September 13, 2018
News – Update of Storm Forecast and Planning from Mayor Weaver
During the past two days, the forecast for Kiawah has changed with each hurricane center update. Yesterday we were planning for more prolonged tropical storm conditions. This morning the forecast is more positive. Since Kiawah is not expected to be impacted until late Saturday or Sunday, this will undoubtedly change again.
Based on the weather advice available to us, the Town and KICA are planning for a storm scenario much like Hurricane Matthew two years ago. Some tropical storm winds, with higher gusts, and heavy rain. We are not expecting hurricane force winds and we are not expecting significant storm surge.
If you were on Kiawah two years ago, you will remember the impact from Matthew.

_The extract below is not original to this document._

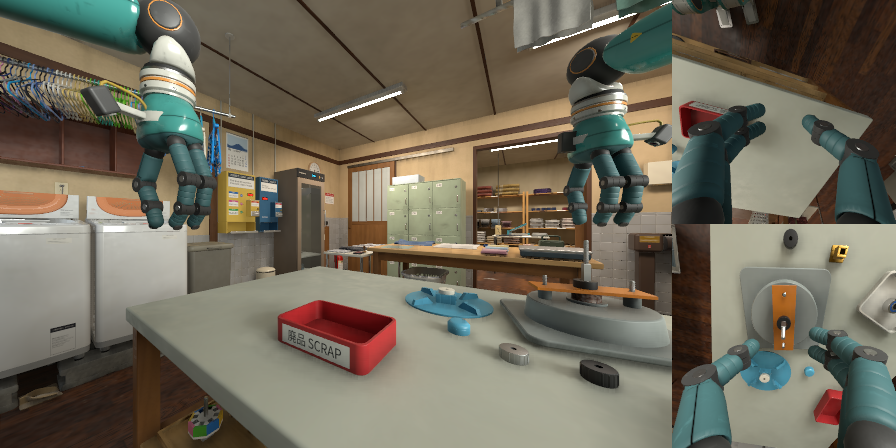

We saw a great deal of debris from trees and other vegetation, a few uprooted trees, heavy street flooding, especially on the Parkway, and damage to the beach and walkovers. We did not see damage to structures, and because of the minimal storm surge there was little flooding of homes.

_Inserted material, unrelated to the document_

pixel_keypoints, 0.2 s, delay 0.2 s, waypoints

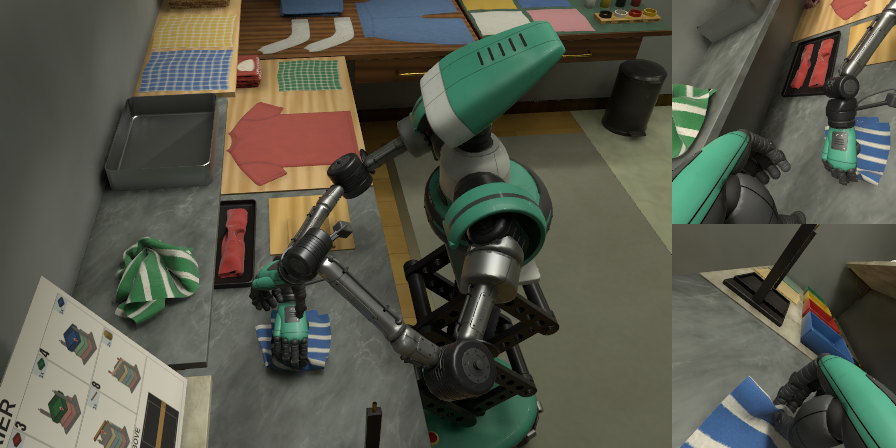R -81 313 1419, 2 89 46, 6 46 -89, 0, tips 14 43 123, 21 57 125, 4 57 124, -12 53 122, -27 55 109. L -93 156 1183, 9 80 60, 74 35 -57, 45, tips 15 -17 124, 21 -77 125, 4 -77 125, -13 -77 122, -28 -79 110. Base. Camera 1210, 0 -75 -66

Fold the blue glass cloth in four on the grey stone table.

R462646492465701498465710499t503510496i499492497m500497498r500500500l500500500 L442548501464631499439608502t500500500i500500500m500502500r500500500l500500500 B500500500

The Town and KICA are already coordinating to make a quick assessment of the island as soon as the weather clears and commence clean up, so residents can return as quickly as possible. Our goal is for an immediate return, but please recall that with Matthew work crews needed about 24 hours after the storm passed to get our major roads open, and electrical power did not return until after that.
The island this morning is quiet. It appears that almost all residents have left, and all businesses are closed. Sheriff Deputies are stopping motorists at Betsy Kerrison, so the island is secured.
The Town will continue to send out its regular updates each afternoon. We will update you on the forecast, conditions on the island, and information to help you plan for your post-storm return.
Berkeley Electric has urged residents of the islands to prepare for extended outages. This is especially important for members who have medical needs requiring power. Berkeley Electric Cooperative cannot guarantee uninterrupted power during a major outage and will not be able to provide a timeline for restoration until after the storm has passed and the damage to the system can be evaluated. We will keep you advised.
As I said in my message Tuesday, the forecast for this storm is fluid and we hope that all of this caution and planning is unnecessary. But we are continually reminded that this storm has been difficult to predict, and these expectations can change. You should be assured that the employees of the each of Kiawah’s governing, business, and public safety organizations are prepared and working as a team to deal with whatever might occur.